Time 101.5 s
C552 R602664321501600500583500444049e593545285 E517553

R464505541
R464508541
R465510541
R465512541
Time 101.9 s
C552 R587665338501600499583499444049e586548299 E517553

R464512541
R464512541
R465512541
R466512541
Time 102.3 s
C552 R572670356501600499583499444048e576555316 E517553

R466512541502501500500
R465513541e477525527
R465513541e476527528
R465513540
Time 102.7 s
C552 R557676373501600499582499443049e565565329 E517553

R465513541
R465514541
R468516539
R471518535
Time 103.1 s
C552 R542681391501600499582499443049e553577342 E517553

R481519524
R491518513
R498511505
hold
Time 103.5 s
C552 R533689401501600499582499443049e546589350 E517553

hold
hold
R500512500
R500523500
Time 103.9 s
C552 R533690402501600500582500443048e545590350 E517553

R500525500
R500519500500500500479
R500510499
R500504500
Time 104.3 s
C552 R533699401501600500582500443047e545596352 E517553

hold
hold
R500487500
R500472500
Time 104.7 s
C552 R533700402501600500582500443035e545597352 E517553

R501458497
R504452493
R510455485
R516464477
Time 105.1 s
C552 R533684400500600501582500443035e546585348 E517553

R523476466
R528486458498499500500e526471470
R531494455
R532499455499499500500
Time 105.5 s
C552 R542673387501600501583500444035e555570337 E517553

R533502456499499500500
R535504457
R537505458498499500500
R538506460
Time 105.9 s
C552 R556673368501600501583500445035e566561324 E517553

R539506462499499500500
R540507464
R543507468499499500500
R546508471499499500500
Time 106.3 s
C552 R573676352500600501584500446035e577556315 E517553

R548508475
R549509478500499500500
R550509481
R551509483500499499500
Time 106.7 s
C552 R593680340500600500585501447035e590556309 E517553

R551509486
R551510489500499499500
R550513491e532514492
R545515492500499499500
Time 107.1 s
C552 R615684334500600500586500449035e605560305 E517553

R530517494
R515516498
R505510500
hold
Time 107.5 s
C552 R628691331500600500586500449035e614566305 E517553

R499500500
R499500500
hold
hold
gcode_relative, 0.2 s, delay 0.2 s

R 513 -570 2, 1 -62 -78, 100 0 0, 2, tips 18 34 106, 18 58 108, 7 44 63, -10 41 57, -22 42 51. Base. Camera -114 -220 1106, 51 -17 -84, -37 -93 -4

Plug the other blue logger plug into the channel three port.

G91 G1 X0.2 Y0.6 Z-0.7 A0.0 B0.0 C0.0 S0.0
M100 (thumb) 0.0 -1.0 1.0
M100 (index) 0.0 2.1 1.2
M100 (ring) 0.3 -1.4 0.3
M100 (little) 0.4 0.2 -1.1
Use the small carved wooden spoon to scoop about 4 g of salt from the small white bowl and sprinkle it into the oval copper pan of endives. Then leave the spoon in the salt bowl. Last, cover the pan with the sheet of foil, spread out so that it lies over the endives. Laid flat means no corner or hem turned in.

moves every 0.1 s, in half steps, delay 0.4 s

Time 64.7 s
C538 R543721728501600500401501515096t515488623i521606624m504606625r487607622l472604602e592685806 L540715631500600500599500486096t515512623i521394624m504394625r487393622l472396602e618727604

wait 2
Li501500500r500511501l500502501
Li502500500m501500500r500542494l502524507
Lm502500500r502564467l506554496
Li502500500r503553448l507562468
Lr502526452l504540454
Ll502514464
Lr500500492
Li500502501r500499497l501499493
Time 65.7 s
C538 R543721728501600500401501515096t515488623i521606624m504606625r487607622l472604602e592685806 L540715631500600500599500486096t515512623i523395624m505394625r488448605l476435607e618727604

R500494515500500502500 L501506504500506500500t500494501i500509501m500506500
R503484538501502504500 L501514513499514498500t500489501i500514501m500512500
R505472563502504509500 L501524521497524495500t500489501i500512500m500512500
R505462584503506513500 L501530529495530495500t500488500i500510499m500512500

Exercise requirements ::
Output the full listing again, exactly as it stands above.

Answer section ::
Time 101.5 s
C552 R602664321501600500583500444049e593545285 E517553

R464505541
R464508541
R465510541
R465512541
Time 101.9 s
C552 R587665338501600499583499444049e586548299 E517553

R464512541
R464512541
R465512541
R466512541
Time 102.3 s
C552 R572670356501600499583499444048e576555316 E517553

R466512541502501500500
R465513541e477525527
R465513541e476527528
R465513540
Time 102.7 s
C552 R557676373501600499582499443049e565565329 E517553

R465513541
R465514541
R468516539
R471518535
Time 103.1 s
C552 R542681391501600499582499443049e553577342 E517553

R481519524
R491518513
R498511505
hold
Time 103.5 s
C552 R533689401501600499582499443049e546589350 E517553

hold
hold
R500512500
R500523500
Time 103.9 s
C552 R533690402501600500582500443048e545590350 E517553

R500525500
R500519500500500500479
R500510499
R500504500
Time 104.3 s
C552 R533699401501600500582500443047e545596352 E517553

hold
hold
R500487500
R500472500
Time 104.7 s
C552 R533700402501600500582500443035e545597352 E517553

R501458497
R504452493
R510455485
R516464477
Time 105.1 s
C552 R533684400500600501582500443035e546585348 E517553

R523476466
R528486458498499500500e526471470
R531494455
R532499455499499500500
Time 105.5 s
C552 R542673387501600501583500444035e555570337 E517553

R533502456499499500500
R535504457
R537505458498499500500
R538506460
Time 105.9 s
C552 R556673368501600501583500445035e566561324 E517553

R539506462499499500500
R540507464
R543507468499499500500
R546508471499499500500
Time 106.3 s
C552 R573676352500600501584500446035e577556315 E517553

R548508475
R549509478500499500500
R550509481
R551509483500499499500
Time 106.7 s
C552 R593680340500600500585501447035e590556309 E517553

R551509486
R551510489500499499500
R550513491e532514492
R545515492500499499500
Time 107.1 s
C552 R615684334500600500586500449035e605560305 E517553

R530517494
R515516498
R505510500
hold
Time 107.5 s
C552 R628691331500600500586500449035e614566305 E517553

R499500500
R499500500
hold
hold
gcode_relative, 0.2 s, delay 0.2 s

R 513 -570 2, 1 -62 -78, 100 0 0, 2, tips 18 34 106, 18 58 108, 7 44 63, -10 41 57, -22 42 51. Base. Camera -114 -220 1106, 51 -17 -84, -37 -93 -4

Plug the other blue logger plug into the channel three port.

G91 G1 X0.2 Y0.6 Z-0.7 A0.0 B0.0 C0.0 S0.0
M100 (thumb) 0.0 -1.0 1.0
M100 (index) 0.0 2.1 1.2
M100 (ring) 0.3 -1.4 0.3
M100 (little) 0.4 0.2 -1.1
Use the small carved wooden spoon to scoop about 4 g of salt from the small white bowl and sprinkle it into the oval copper pan of endives. Then leave the spoon in the salt bowl. Last, cover the pan with the sheet of foil, spread out so that it lies over the endives. Laid flat means no corner or hem turned in.

moves every 0.1 s, in half steps, delay 0.4 s

Time 64.7 s
C538 R543721728501600500401501515096t515488623i521606624m504606625r487607622l472604602e592685806 L540715631500600500599500486096t515512623i521394624m504394625r487393622l472396602e618727604

wait 2
Li501500500r500511501l500502501
Li502500500m501500500r500542494l502524507
Lm502500500r502564467l506554496
Li502500500r503553448l507562468
Lr502526452l504540454
Ll502514464
Lr500500492
Li500502501r500499497l501499493
Time 65.7 s
C538 R543721728501600500401501515096t515488623i521606624m504606625r487607622l472604602e592685806 L540715631500600500599500486096t515512623i523395624m505394625r488448605l476435607e618727604

R500494515500500502500 L501506504500506500500t500494501i500509501m500506500
R503484538501502504500 L501514513499514498500t500489501i500514501m500512500
R505472563502504509500 L501524521497524495500t500489501i500512500m500512500
R505462584503506513500 L501530529495530495500t500488500i500510499m500512500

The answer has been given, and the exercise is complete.